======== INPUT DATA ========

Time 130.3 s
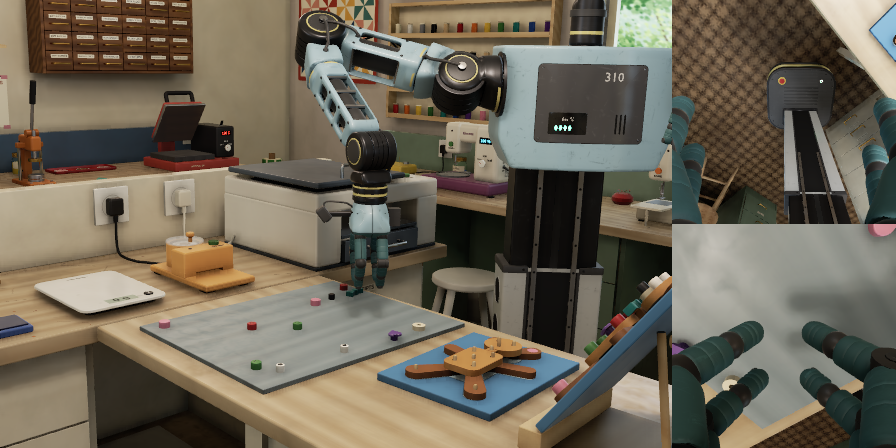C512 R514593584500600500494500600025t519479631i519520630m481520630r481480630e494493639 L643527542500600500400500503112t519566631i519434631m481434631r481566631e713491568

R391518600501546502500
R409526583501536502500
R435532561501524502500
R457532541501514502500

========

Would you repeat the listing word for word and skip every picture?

Time 130.3 s
C512 R514593584500600500494500600025t519479631i519520630m481520630r481480630e494493639 L643527542500600500400500503112t519566631i519434631m481434631r481566631e713491568

R391518600501546502500
R409526583501536502500
R435532561501524502500
R457532541501514502500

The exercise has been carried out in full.